Stable Diffusion and Automatic1111 Tutorial Series

« prev 4 in pool next »

+11

Stable Diffusion and Automatic1111 Tutorial Series (journal link)

Covered in this tutorial

• Writing and tuning prompts, word selection, and prompt weights
• Parameter settings in SD/A1111, what they do, and how to experiment with values
• Links to more comprehensive tutorials on individual topics

On Personal Taste

Just a general bit of advice before we get into things. The values for settings I use here are not meant to be prescriptive. They are just the settings that happen to work for me.

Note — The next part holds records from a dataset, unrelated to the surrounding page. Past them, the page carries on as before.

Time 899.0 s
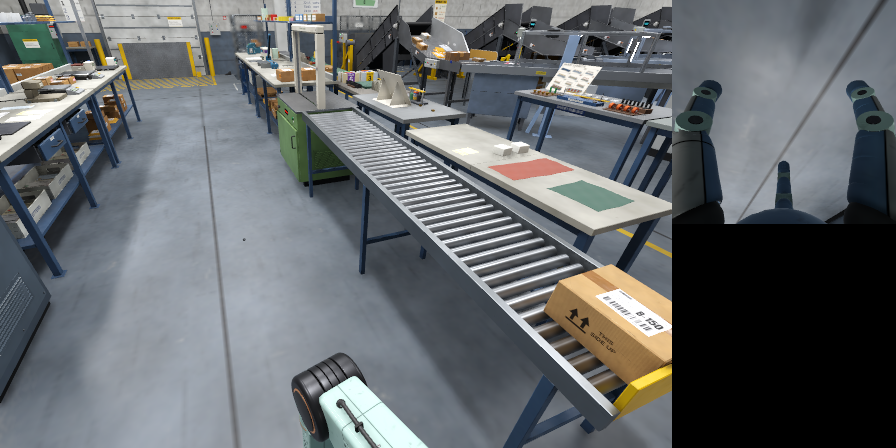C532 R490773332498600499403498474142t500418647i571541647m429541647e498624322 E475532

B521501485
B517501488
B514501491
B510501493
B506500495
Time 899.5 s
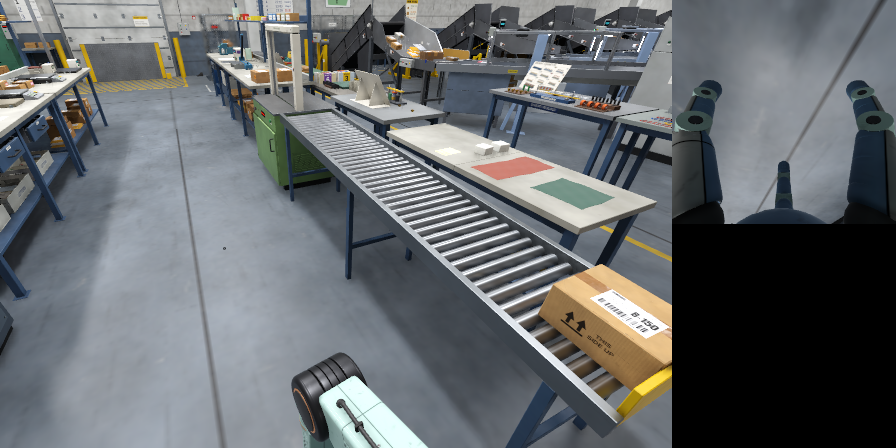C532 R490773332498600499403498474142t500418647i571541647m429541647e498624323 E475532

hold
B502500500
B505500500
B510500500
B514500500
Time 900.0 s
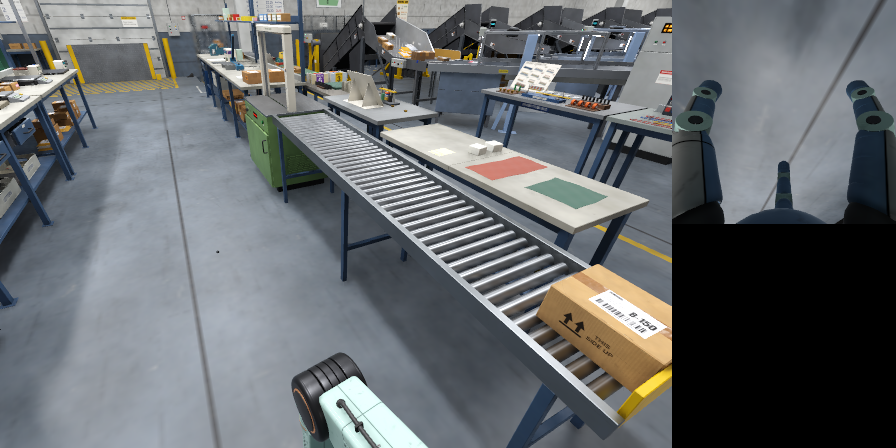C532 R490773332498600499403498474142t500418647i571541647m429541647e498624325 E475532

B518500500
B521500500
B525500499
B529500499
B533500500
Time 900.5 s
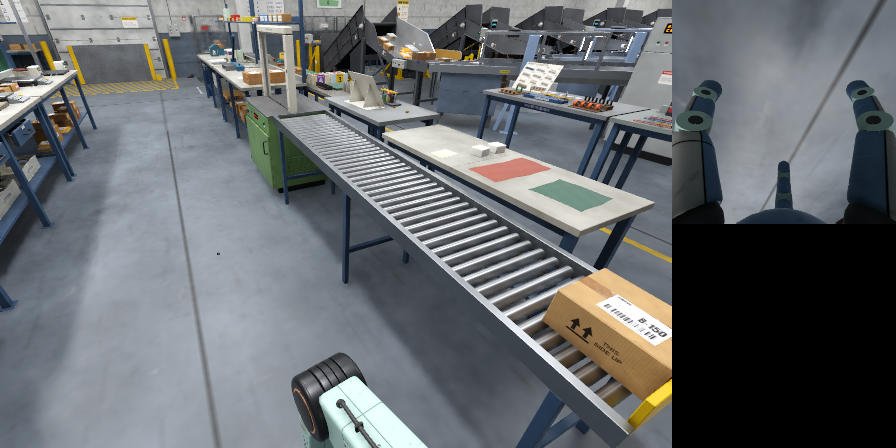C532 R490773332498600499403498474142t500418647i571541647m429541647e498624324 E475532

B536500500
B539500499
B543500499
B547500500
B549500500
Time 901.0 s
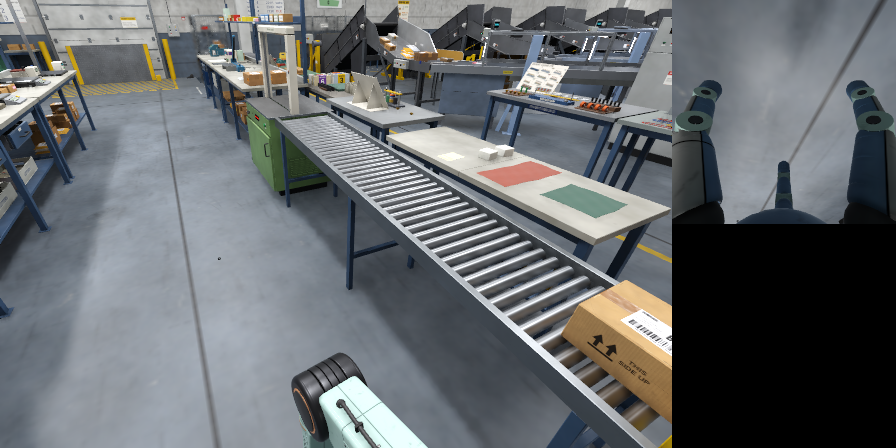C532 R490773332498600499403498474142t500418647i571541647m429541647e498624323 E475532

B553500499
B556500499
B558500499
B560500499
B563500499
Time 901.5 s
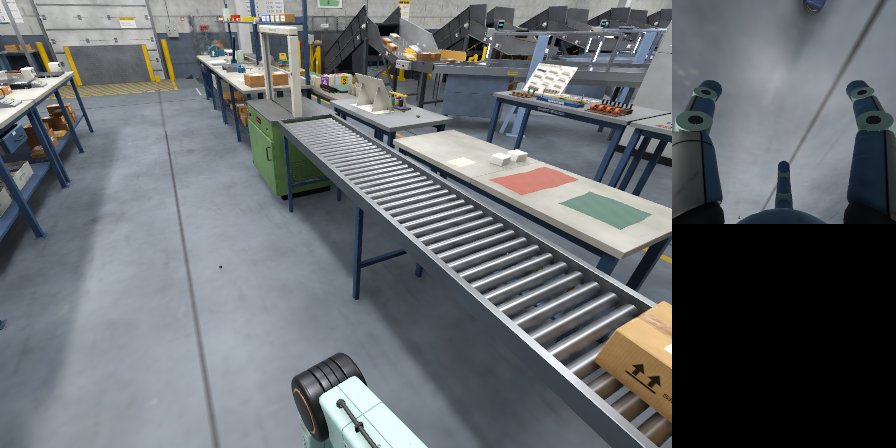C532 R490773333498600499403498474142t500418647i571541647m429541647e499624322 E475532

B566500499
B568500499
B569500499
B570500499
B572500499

I want the main takeaway from this tutorial to be that you should experiment with your settings to see what works best for you. Generate renders with different values and see which ones you like best. This can be influenced by many factors, but most importantly will come down to personal taste.

X/Y/Z plot script

The grid images in this tutorial are made with the “X/Y/Z plot” script in A1111. This is a super useful tool for testing parameter values. I also use it for generating upscales of a hand picked set of seeds (see Tutorial 1).

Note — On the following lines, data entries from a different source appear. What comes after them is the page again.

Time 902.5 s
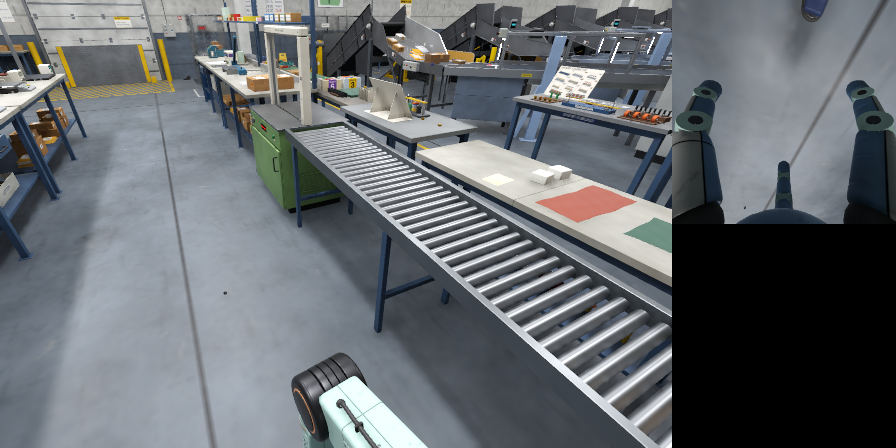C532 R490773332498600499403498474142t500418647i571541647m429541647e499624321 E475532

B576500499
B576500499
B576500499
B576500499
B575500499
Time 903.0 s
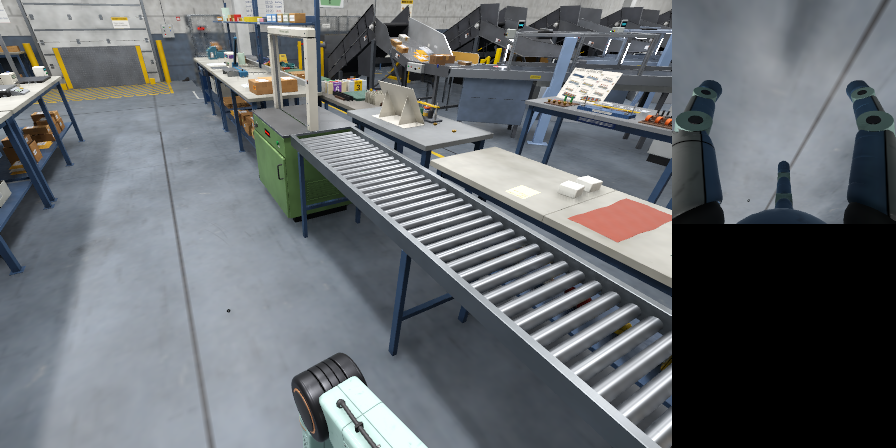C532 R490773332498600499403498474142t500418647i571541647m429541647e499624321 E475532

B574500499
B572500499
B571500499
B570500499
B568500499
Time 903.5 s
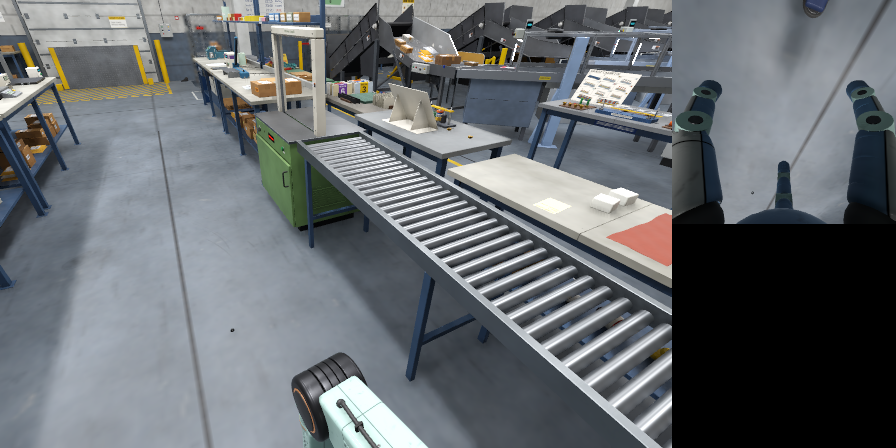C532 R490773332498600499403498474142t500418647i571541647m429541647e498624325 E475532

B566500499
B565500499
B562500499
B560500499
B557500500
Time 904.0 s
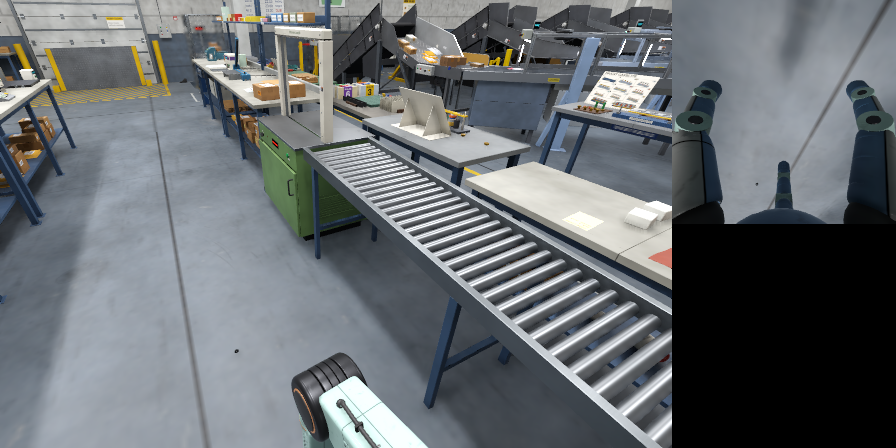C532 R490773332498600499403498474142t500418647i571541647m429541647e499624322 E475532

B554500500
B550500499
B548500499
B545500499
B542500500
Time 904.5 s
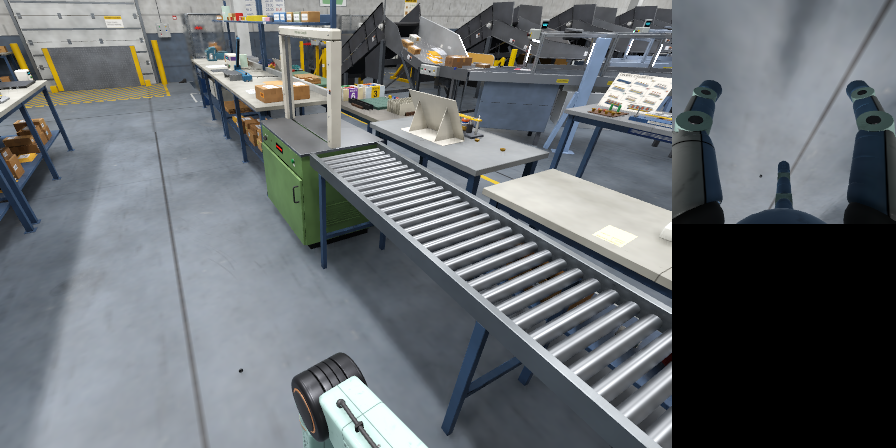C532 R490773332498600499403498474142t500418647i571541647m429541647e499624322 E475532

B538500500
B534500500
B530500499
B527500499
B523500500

To use this, select it from the Script dropdown at the bottom. Set just “X type” to the variable you are testing. “X values” is usually just a comma separated list of values. If you are adding Y and Z, just be aware that it will render every X/Y/Z combination, so don’t use too many values.

Images 3A and 3B show the settings I used for the iteration steps grid in image 2C. The setups for the other grids are similar except the X settings are different. The attached text file contains the exact settings used.

Prompt: Structure

Let’s start with writing prompts. If you look at the prompt info in any AI posts on Inkbunny, you’ll see that prompts are usually just an arbitrary list of terms and phrases separated by commas. As far as I know, the actual ordering of terms does have a small random effect, but ultimately doesn’t really matter. This means you can sort of just put terms in any order you want.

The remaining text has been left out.